You are right, the things are slow down because of the re-enqueues and the many Acquire state I have in the queue. But how can I fix that?

 

Thanks,

Sílvia


Yes the previous enum will be there because of the shift register.  But look at what is happening in your Acquire loop.  You are enqueueing on every loop iteration.  So your action is like this:

 

Press Start - enqueue Initialize and Acquire

Initilaize state runs

Acquire state runs - Acquire is queued up again.  Because you have no wait state,  this loop runs super fast and you keep dequeueing acquire and queueing acquire again.  The wait state is imperative to allow the CPU time to process some other loops.  This is not done automatically, you have to allow it by adding waits to loops.

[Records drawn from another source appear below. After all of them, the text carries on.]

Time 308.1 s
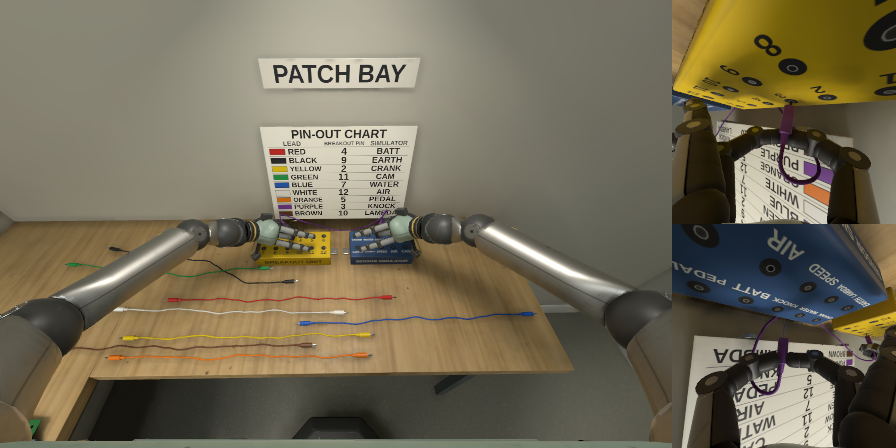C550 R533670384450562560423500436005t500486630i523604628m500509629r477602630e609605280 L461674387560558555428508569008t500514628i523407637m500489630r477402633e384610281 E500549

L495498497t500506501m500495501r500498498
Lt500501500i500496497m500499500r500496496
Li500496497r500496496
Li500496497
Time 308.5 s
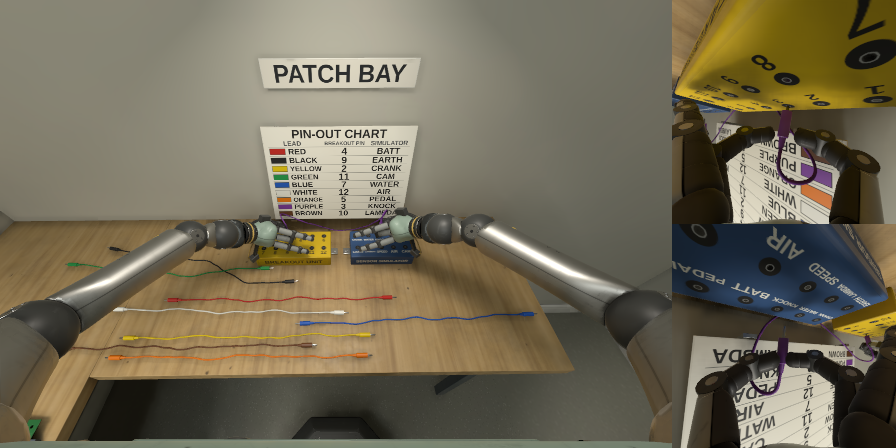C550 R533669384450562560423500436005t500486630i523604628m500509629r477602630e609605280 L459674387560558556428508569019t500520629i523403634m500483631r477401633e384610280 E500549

Now you happen to press impact and somehow the CPU finds time to process the event.  What state gets queued?  Acquire again.  Now you have two acquires queued because the last Acquire state also queued an acquire.  Every button you press will enque something on top of what is already there and your dequeue will never be able to keep up.

 

The solution is to not enqueue anything in the bottom loop.  Never do this.  If you want to acquire when no event is happeing, queue up the acquire in the Timeout event.

 

 

- tbob

Inventor of the WORM Global
0 Kudos
Message 9 of 14
(2,972 Views)

Correct.  You will have whatever is in the shift register as part of the new cluster you are creating.  (I thought you'd get the default of the enum, but that is my mistake.  I never use Bundle, and only use Bundle by Name when building clusters._

 

When you hit the Start button, the Acquire command is what will be saved in the shift register (because that is the last thing put into the cluster at the end of the For Loop in the Start event.)

 

So when you do anything, the acquire command is what is in the enum and thus you put another acquire in the queue, which keeps building upon itself when it re-enqueues.

 

Why are you not sending a command enum in the Impulse or Impact event cases?  You need to have an impulse or impact state in your state machine that does whatever it is you want it to do.